10. A impugnação recursiva corresponde a revista de acórdão da Relação que incidiu sobre a sentença de 1.ª instância, integrada/rectificada pelo despacho superveniente de modificação do segmento decisório de condenação em custas. Logo, a questão recursiva submetida pelo crivo da revista interposta incide sobre o acórdão da Relação mas apenas, só e exclusivamente, se circunscreve à decisão de condenação em custas proferida pela 1.ª instância e reapreciada pelo acórdão da Relação (v. art. 635º, 2, do CPC: «Se a parte dispositiva da sentença contiver decisões distintas, é igualmente lícito ao recorrente restringir o recurso a qualquer delas, uma vez que especifique no requerimento a decisão de que recorre.»), ainda que tal decisão tenha assumido a sua versão recorrida depois de corrigida por despacho judicial superveniente.
Este segmento decisório é complemento e parte integrante do dispositivo relativo ao julgamento da acção (art. 607º, 6, CPC) e assume autonomia material quando decide da questão da responsabilidade pelas custas processuais de acordo com os critérios de causalidade/vencimento e proveito/decaimento na acção previstos no art. 527º, 1 e 2, do CPC[ V. SALVADOR DA COSTA, “Responsabilidade pelas custas no recurso julgado procedente sem contra-alegação do recorrido”, Blog do IPPC (https://blogippc.blogspot.com/search/label/Notas; https://drive.google.com/file/d/1AUCq7fmuDEcJjTOH7adY2whdoybrxrEY/view), pág. 3.] (no caso, só as “custas de parte”: arts. 529º, 1, in fine, 4, 533º, CPC, 26º, 1 e 2, RCP). Por isso, a “decisão condenatória” em sede de pagamento de custas a que se refere o art. 527º, 1 (excluída a «taxa de justiça»: art. 529º, 2 [Assim, SALVADOR DA COSTA, As custas processuais – Análise e comentário, 7.ª ed., Almedina, Coimbra, 2018, págs. 7-8]), recai igualmente no conceito amplo de «mérito da causa», uma vez que é parte integrante, ainda que independente, da decisão material final que coloca termo ao litígio [V. RUI PINTO, Notas ao Código de Processo Civil, Volume II, Artigos 546.º a 1085.º, 2.ª ed., Coimbra Editora, Coimbra, sub art. 671º, págs. 174-175].
Assim sendo, ao invés do sustentado no despacho reclamado, a decisão recorrida é impugnável em sede de revista no âmbito do art. 671º, 1, do CPC, que enquadra a revista para as decisões finais da Relação que conheçam do mérito da causa ou que coloquem termo ao processo.

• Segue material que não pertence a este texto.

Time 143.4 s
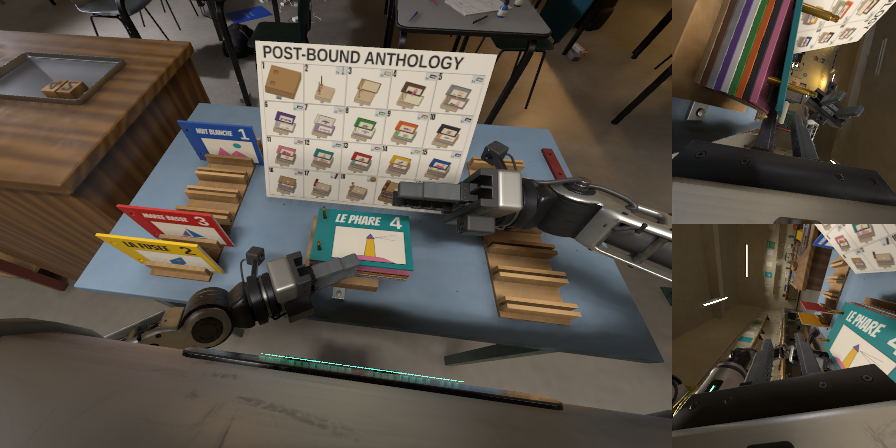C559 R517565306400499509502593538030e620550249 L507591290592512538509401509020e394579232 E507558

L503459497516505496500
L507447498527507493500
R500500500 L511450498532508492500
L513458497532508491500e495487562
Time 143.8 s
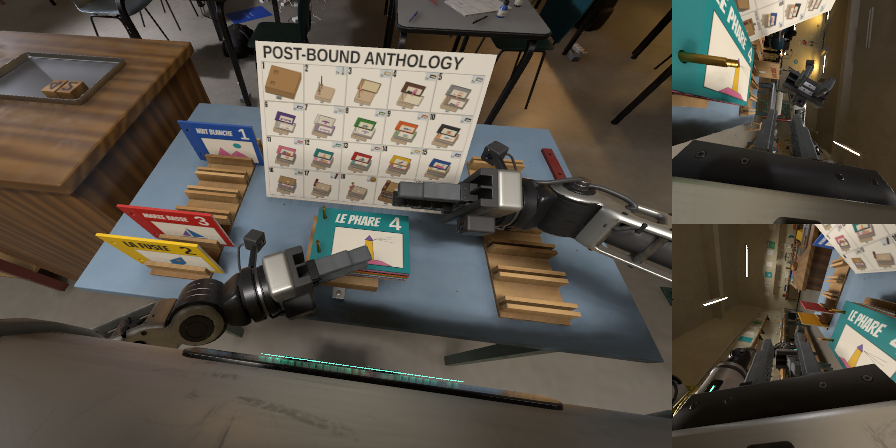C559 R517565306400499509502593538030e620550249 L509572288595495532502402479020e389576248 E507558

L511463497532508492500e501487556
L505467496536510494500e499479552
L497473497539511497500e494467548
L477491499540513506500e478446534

Sendo este o fundamento do Recorrente, e cumprido o art. 629º, 1, do CPC, nos termos sobreditos, deve ser admitido o recurso."

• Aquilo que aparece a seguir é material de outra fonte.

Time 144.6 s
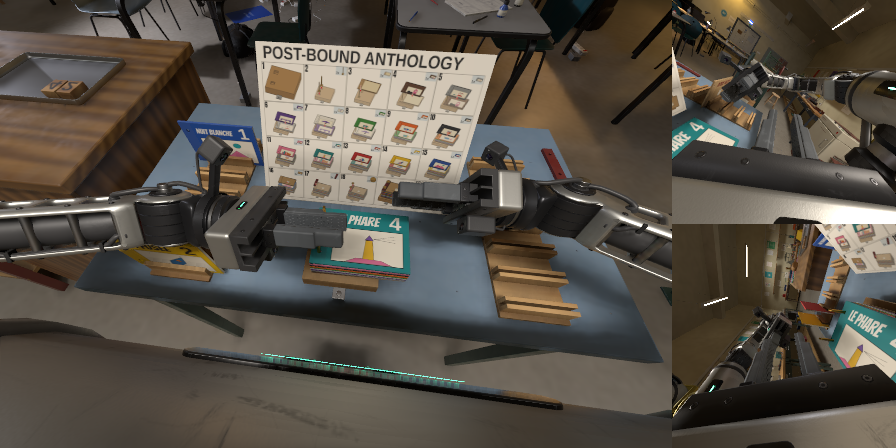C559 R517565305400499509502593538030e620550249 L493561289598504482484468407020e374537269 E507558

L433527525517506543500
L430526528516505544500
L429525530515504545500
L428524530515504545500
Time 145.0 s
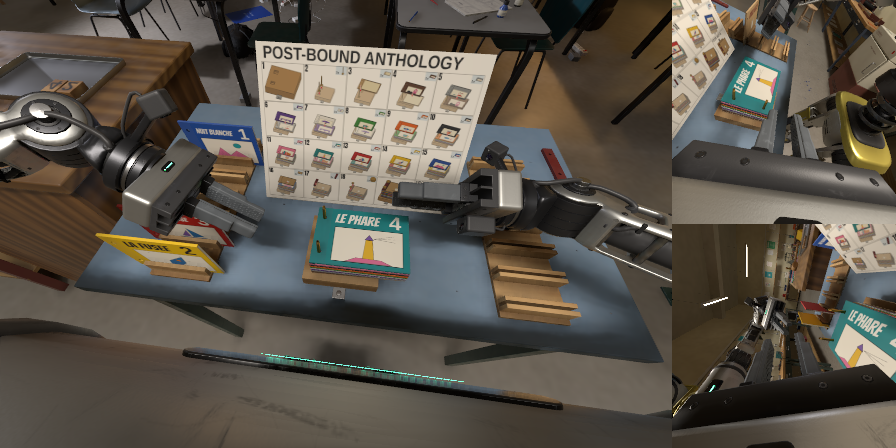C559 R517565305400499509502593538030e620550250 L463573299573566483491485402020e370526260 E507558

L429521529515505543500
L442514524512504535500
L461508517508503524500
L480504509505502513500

*3. [Comentário] Salvo o devido respeito, parece difícil entender que a decisão sobre as custas de parte possa ser integrada no "conceito amplo de «mérito da causa»".

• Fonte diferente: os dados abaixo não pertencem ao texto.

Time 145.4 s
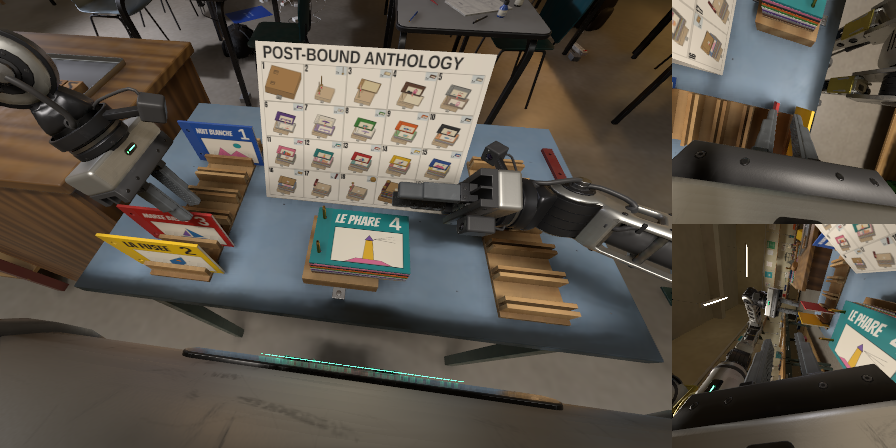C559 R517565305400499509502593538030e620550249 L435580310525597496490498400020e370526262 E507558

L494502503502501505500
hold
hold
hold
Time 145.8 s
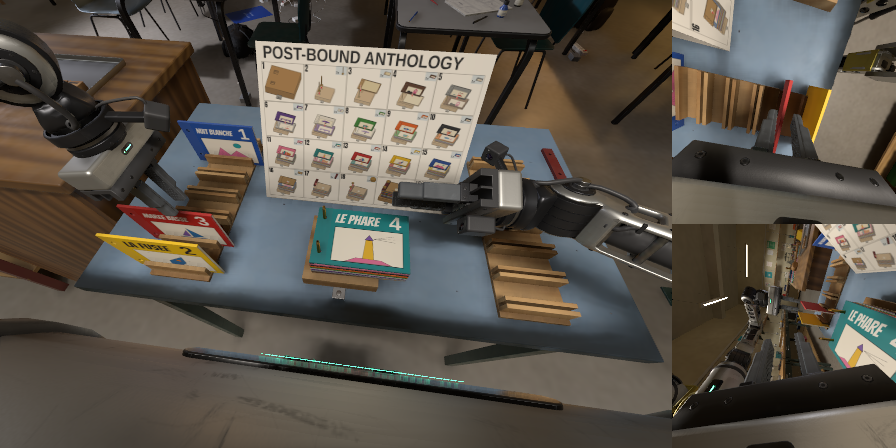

*3. [Comentário] Salvo o devido respeito, parece difícil entender que a decisão sobre as custas de parte possa ser integrada no "conceito amplo de «mérito da causa»".
Ainda assim, mais seguro é que o valor da causa não se transmite à decisão sobre o valor das custas para efeito de recorribilidade para o STJ. Aliás, de outra forma mal se compreende o disposto no art. 26.º-A, n.º 3, RCP: "Da decisão proferida [sobre reclamação da nota justificativa] cabe recurso em um grau se o valor da nota exceder 50 UC."